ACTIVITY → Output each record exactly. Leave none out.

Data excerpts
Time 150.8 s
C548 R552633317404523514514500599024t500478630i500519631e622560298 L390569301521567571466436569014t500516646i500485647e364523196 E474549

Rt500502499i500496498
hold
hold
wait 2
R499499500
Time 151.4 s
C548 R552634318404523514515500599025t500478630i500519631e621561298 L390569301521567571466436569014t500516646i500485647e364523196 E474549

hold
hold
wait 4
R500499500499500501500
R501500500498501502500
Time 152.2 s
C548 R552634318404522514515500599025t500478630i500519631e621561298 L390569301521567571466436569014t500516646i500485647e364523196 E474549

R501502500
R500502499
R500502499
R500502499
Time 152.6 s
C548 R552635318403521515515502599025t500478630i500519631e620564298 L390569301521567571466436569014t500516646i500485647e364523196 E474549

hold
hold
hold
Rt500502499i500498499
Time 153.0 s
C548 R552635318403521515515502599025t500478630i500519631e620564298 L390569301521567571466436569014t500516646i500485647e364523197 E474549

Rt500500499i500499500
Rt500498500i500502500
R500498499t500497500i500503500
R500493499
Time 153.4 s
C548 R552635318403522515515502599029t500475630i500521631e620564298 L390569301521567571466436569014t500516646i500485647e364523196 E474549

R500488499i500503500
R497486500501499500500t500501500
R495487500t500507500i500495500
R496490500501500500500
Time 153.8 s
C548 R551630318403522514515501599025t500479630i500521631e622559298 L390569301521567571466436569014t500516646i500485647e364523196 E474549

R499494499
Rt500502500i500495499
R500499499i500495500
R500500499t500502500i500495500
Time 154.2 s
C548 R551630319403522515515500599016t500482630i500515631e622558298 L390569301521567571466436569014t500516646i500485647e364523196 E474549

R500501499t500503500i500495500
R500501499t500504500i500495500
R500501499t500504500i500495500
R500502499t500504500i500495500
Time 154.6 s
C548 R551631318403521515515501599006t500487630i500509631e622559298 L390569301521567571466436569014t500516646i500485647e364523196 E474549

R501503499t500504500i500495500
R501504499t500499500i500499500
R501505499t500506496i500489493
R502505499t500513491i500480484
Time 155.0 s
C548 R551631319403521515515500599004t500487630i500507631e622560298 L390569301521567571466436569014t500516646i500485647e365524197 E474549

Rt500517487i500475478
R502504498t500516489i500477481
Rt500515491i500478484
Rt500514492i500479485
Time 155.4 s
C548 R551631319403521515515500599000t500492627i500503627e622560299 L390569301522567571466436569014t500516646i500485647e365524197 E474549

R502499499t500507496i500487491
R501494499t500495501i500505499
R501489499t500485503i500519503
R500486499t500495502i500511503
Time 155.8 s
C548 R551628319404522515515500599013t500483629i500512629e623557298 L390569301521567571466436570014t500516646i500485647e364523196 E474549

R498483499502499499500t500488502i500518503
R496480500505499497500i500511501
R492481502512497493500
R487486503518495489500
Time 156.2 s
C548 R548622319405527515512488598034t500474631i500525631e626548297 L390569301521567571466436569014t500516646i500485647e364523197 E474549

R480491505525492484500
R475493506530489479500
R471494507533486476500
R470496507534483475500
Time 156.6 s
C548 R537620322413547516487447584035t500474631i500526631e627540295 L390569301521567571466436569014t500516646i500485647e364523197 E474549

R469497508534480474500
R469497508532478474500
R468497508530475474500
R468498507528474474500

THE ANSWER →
Time 150.8 s
C548 R552633317404523514514500599024t500478630i500519631e622560298 L390569301521567571466436569014t500516646i500485647e364523196 E474549

Rt500502499i500496498
hold
hold
wait 2
R499499500
Time 151.4 s
C548 R552634318404523514515500599025t500478630i500519631e621561298 L390569301521567571466436569014t500516646i500485647e364523196 E474549

hold
hold
wait 4
R500499500499500501500
R501500500498501502500
Time 152.2 s
C548 R552634318404522514515500599025t500478630i500519631e621561298 L390569301521567571466436569014t500516646i500485647e364523196 E474549

R501502500
R500502499
R500502499
R500502499
Time 152.6 s
C548 R552635318403521515515502599025t500478630i500519631e620564298 L390569301521567571466436569014t500516646i500485647e364523196 E474549

hold
hold
hold
Rt500502499i500498499
Time 153.0 s
C548 R552635318403521515515502599025t500478630i500519631e620564298 L390569301521567571466436569014t500516646i500485647e364523197 E474549

Rt500500499i500499500
Rt500498500i500502500
R500498499t500497500i500503500
R500493499
Time 153.4 s
C548 R552635318403522515515502599029t500475630i500521631e620564298 L390569301521567571466436569014t500516646i500485647e364523196 E474549

R500488499i500503500
R497486500501499500500t500501500
R495487500t500507500i500495500
R496490500501500500500
Time 153.8 s
C548 R551630318403522514515501599025t500479630i500521631e622559298 L390569301521567571466436569014t500516646i500485647e364523196 E474549

R499494499
Rt500502500i500495499
R500499499i500495500
R500500499t500502500i500495500
Time 154.2 s
C548 R551630319403522515515500599016t500482630i500515631e622558298 L390569301521567571466436569014t500516646i500485647e364523196 E474549

R500501499t500503500i500495500
R500501499t500504500i500495500
R500501499t500504500i500495500
R500502499t500504500i500495500
Time 154.6 s
C548 R551631318403521515515501599006t500487630i500509631e622559298 L390569301521567571466436569014t500516646i500485647e364523196 E474549

R501503499t500504500i500495500
R501504499t500499500i500499500
R501505499t500506496i500489493
R502505499t500513491i500480484
Time 155.0 s
C548 R551631319403521515515500599004t500487630i500507631e622560298 L390569301521567571466436569014t500516646i500485647e365524197 E474549

Rt500517487i500475478
R502504498t500516489i500477481
Rt500515491i500478484
Rt500514492i500479485
Time 155.4 s
C548 R551631319403521515515500599000t500492627i500503627e622560299 L390569301522567571466436569014t500516646i500485647e365524197 E474549

R502499499t500507496i500487491
R501494499t500495501i500505499
R501489499t500485503i500519503
R500486499t500495502i500511503
Time 155.8 s
C548 R551628319404522515515500599013t500483629i500512629e623557298 L390569301521567571466436570014t500516646i500485647e364523196 E474549

R498483499502499499500t500488502i500518503
R496480500505499497500i500511501
R492481502512497493500
R487486503518495489500
Time 156.2 s
C548 R548622319405527515512488598034t500474631i500525631e626548297 L390569301521567571466436569014t500516646i500485647e364523197 E474549

R480491505525492484500
R475493506530489479500
R471494507533486476500
R470496507534483475500
Time 156.6 s
C548 R537620322413547516487447584035t500474631i500526631e627540295 L390569301521567571466436569014t500516646i500485647e364523197 E474549

R469497508534480474500
R469497508532478474500
R468497508530475474500
R468498507528474474500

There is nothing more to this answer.